News and views from the award-winning author of the novels The Skinny Years, America Libre, House Divided and Pancho Land

Tuesday, June 19, 2012

The Asian “race” is the new face of U.S. immigration


Although most scientists agree that race is social construct, editors at widely respected media sources continue to perpetuate racist myths every single day. 


Members of the same "race"?
Today’s New York Times reported that Asians are now “the fastest-growing racial group in the country.” To my friends with origins in the Far East, let me say “I feel your pain.”
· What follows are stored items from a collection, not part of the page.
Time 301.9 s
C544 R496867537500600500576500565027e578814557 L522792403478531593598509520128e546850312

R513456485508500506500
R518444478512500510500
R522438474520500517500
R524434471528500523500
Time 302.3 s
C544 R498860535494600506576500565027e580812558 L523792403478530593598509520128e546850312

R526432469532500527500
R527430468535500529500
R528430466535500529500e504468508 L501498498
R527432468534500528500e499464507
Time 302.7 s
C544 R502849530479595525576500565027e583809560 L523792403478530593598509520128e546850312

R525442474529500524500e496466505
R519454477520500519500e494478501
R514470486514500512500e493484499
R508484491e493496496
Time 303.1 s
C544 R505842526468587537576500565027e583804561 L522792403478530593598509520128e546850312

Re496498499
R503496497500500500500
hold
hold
For over a decade, the mainstream media has barraged the nation with breathless pronouncements about the scope of Hispanic immigration to the United States. Using language usually reserved for natural disasters, publishers and broadcasters have forecast the growth of the Hispanic population, which is invariably portrayed as a racial monolith swarming over the land. Now, with the story of the “explosive growth” of the U.S. population originating in Latin America growing a little stale, it seems those with Asian origins may be in for similar treatment.

Of course, in both cases, the picture painted in the media avoids inconvenient nuances. Central to these over-simplifications is the idea that those labeled “Asian” and “Hispanic” can be lumped into distinct racial categories. This absurd conflation of geography with genes is best summarized in these words: Race is an illusion, but racism is real.

Although most scientists agree that the idea of “race” is social construct, editors at widely respected media sources continue to perpetuate racist myths every single day. In reality, people with origins in the Far East and Latin America are not genetically similar. But under the incongruous “racial” labels used in the media, people from the Indian sub-continent, Japan, China and the Philippines are considered genetically the same. This puts Mahatma Gandhi in the same racial category as  Mao Zedong. 

The myth-making about a “Hispanic race” is equally absurd. Who in their right mind would consider Cameron Diaz, Salma Hayek and Afro-Cuban salsa legend Celia Cruz part of a single race? Apparently the editors at the New York Times and other prestigious publication do. 

What’s the harm in all this? These inaccurate quasi-racial categories paint a distorted picture of U.S. society. The illusion of monolithic swarms of racial “others” stirs irrational fears, fueling the growth of extremist movements based on xenophobia that could destabilize the nation. If present trends continue, we could be on the path to the Balkanization of America.

Racism does not always wear a white hood and burn a cross on someone’s lawn. Sometimes the racism takes place at a keyboard – by someone who should know better.